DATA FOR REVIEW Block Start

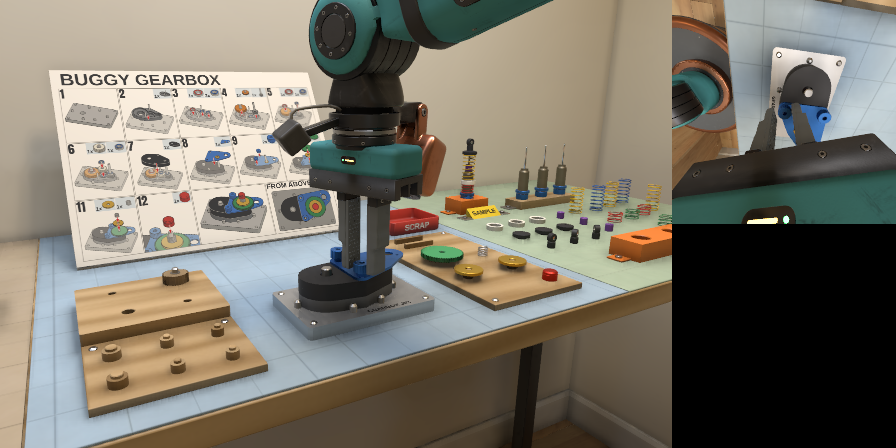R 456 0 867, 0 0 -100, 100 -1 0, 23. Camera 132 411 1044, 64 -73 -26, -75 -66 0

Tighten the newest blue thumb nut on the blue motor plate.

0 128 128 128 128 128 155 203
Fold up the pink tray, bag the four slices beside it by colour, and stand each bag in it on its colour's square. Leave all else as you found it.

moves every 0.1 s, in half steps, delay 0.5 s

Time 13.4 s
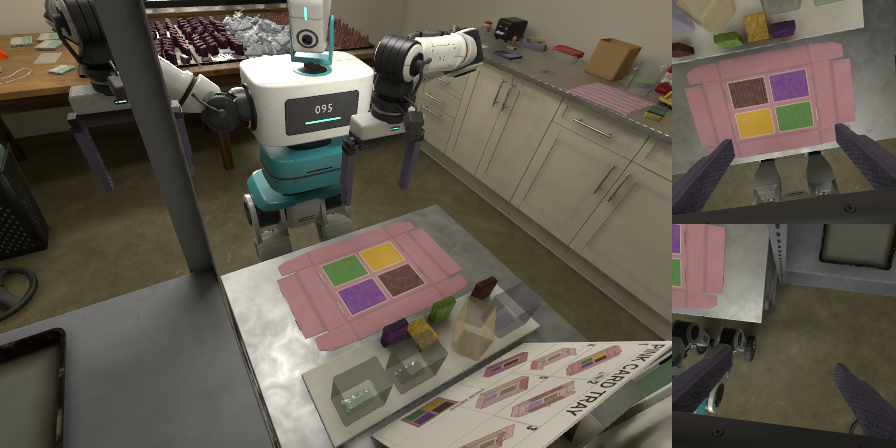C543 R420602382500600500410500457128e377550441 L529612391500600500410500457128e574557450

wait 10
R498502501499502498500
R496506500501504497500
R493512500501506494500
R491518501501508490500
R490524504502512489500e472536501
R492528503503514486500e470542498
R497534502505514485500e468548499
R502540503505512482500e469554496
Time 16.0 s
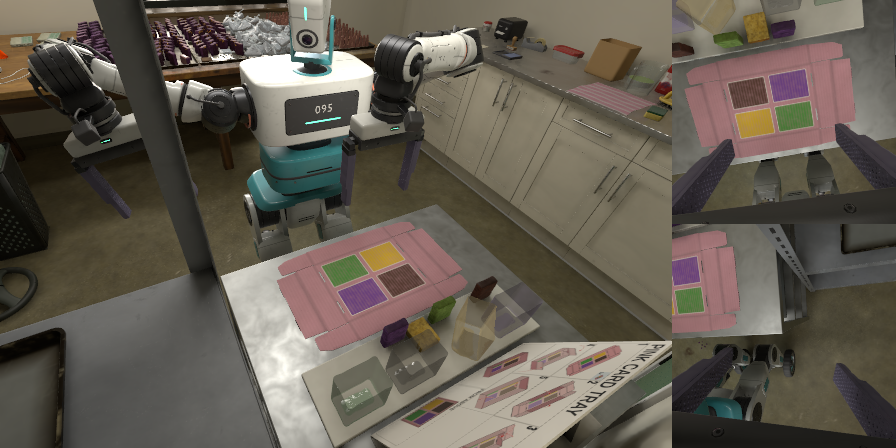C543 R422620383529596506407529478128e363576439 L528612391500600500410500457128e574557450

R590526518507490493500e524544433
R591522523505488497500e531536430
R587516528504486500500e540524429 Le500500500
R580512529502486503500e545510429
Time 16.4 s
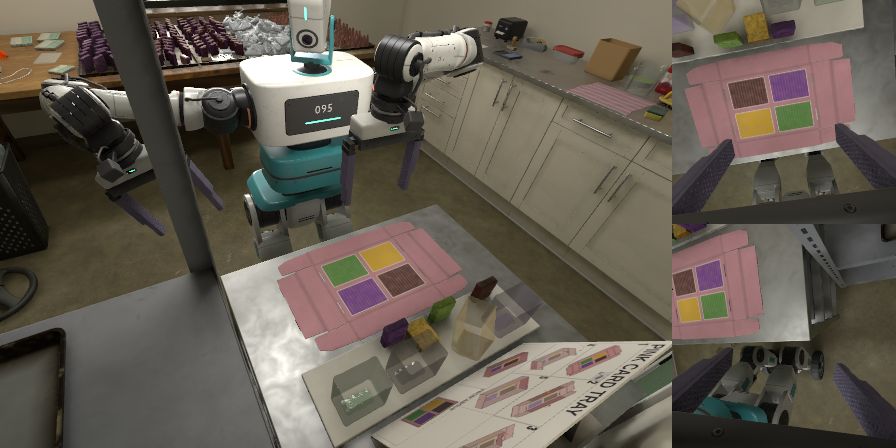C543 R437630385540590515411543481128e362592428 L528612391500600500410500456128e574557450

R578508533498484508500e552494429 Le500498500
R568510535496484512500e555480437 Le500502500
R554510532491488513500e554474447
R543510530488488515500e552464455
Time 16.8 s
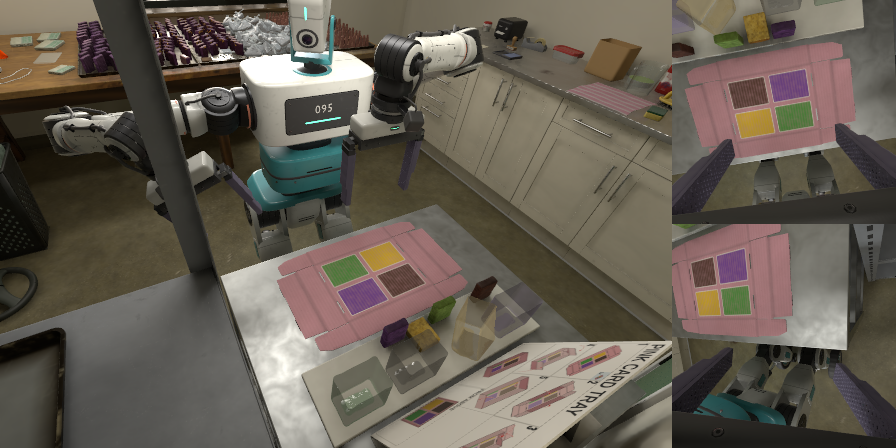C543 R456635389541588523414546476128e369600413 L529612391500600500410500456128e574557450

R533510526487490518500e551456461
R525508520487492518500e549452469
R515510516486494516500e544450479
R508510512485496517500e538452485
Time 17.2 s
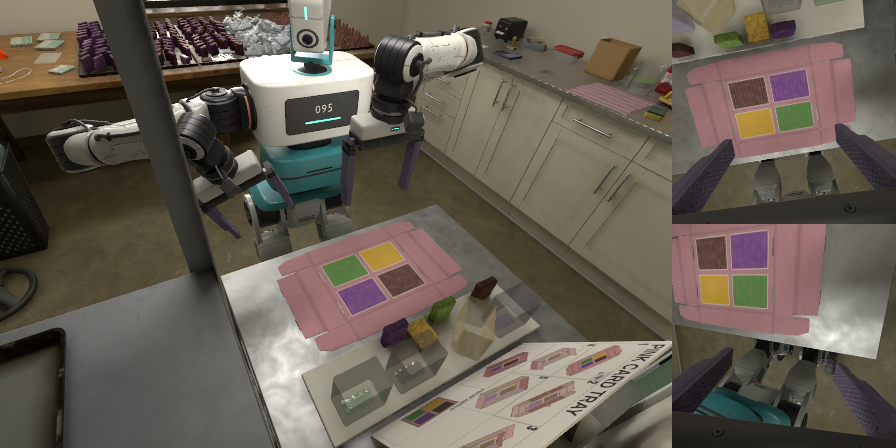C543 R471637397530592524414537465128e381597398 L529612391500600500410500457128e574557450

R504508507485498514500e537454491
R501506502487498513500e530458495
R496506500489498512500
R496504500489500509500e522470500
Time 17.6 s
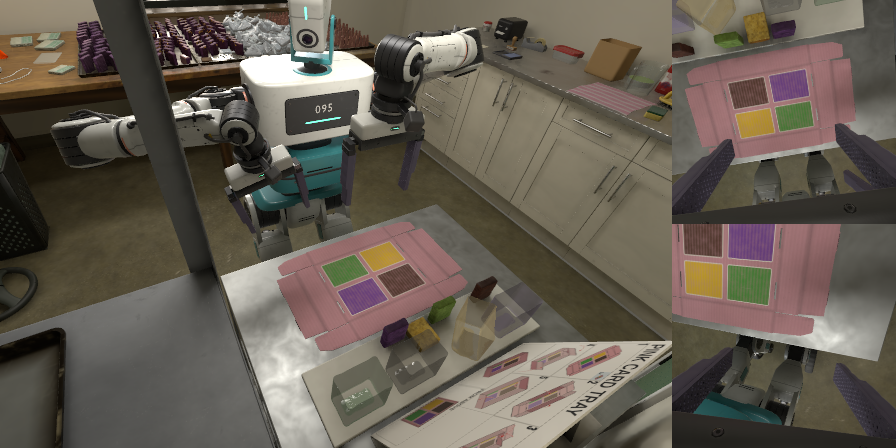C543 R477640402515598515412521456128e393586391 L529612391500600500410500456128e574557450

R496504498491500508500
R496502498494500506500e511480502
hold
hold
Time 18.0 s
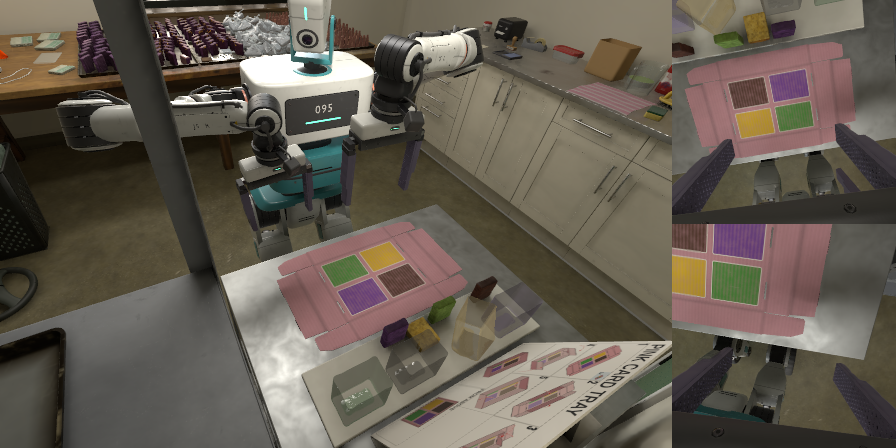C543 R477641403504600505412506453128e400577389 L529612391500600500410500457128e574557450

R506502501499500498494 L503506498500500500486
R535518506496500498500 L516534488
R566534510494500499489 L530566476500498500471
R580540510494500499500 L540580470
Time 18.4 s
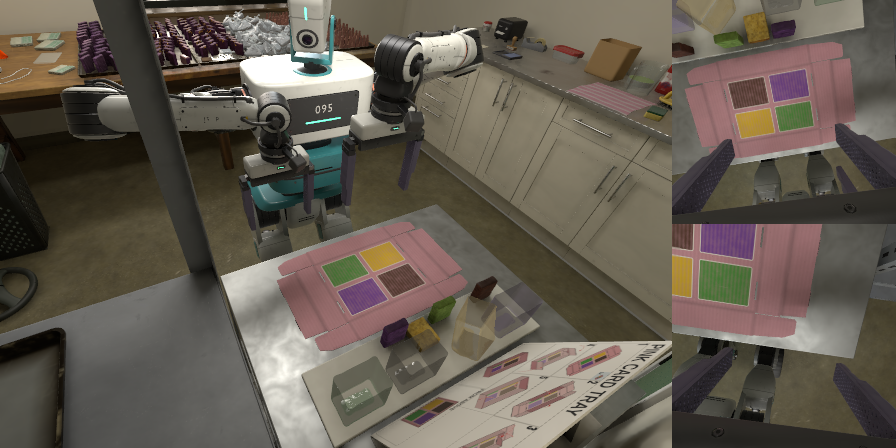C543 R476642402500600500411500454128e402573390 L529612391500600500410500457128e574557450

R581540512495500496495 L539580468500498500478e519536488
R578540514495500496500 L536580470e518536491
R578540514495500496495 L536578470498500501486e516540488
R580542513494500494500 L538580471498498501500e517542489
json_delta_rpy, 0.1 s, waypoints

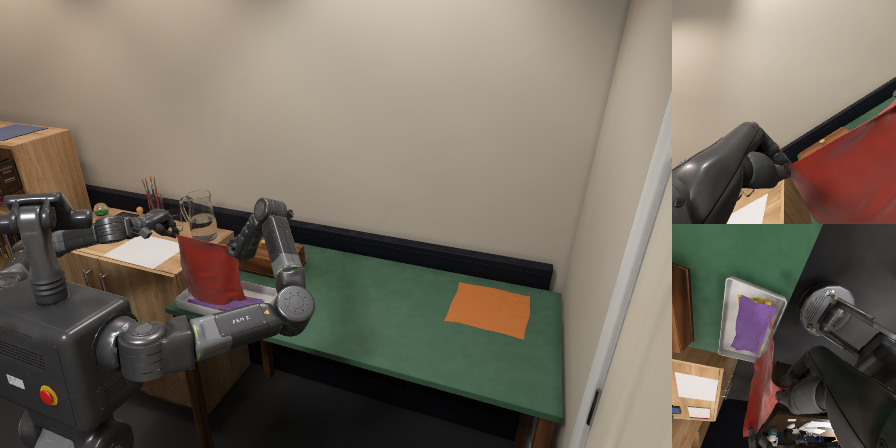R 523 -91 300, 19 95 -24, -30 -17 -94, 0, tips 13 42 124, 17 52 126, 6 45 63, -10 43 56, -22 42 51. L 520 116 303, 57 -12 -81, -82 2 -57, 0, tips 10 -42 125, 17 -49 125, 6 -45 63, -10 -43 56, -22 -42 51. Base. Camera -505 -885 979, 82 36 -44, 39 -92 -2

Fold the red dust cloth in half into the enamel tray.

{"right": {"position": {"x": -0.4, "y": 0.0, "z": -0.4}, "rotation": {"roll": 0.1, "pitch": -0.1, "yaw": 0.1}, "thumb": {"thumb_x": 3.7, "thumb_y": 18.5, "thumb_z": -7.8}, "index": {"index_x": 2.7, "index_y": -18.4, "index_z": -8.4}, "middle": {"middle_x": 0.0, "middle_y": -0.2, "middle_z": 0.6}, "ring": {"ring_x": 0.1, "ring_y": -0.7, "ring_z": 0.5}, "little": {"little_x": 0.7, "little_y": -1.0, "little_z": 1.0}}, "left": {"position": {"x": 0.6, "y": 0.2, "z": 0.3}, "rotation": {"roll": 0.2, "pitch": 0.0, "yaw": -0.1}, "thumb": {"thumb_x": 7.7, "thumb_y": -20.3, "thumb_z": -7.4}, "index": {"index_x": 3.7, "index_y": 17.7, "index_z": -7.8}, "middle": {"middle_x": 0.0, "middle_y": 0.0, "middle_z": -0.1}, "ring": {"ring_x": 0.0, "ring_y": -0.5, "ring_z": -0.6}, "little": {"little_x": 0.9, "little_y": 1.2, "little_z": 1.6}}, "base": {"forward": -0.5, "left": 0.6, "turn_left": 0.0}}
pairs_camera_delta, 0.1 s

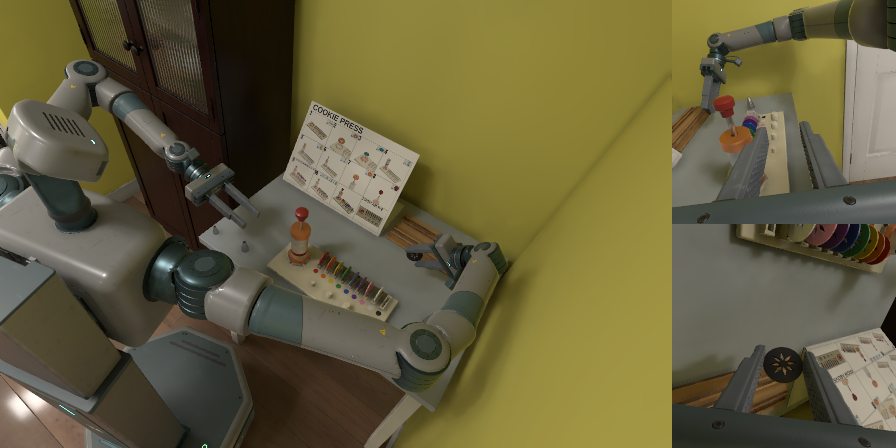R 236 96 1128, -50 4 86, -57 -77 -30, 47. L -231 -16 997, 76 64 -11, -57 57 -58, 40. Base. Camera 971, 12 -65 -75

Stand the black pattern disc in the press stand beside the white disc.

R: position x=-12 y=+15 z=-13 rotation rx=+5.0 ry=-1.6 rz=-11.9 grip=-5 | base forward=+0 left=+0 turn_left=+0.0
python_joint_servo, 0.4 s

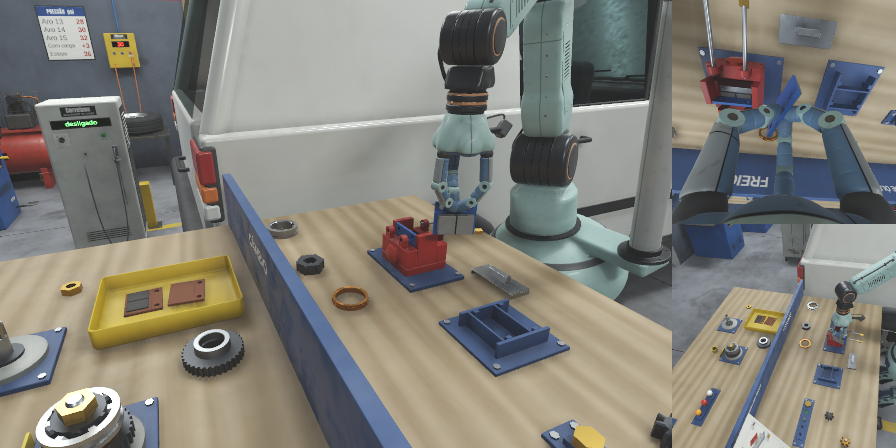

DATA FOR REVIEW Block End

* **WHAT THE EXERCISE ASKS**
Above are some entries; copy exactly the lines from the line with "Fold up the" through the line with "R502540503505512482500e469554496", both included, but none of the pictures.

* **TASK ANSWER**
Fold up the pink tray, bag the four slices beside it by colour, and stand each bag in it on its colour's square. Leave all else as you found it.

moves every 0.1 s, in half steps, delay 0.5 s

Time 13.4 s
C543 R420602382500600500410500457128e377550441 L529612391500600500410500457128e574557450

wait 10
R498502501499502498500
R496506500501504497500
R493512500501506494500
R491518501501508490500
R490524504502512489500e472536501
R492528503503514486500e470542498
R497534502505514485500e468548499
R502540503505512482500e469554496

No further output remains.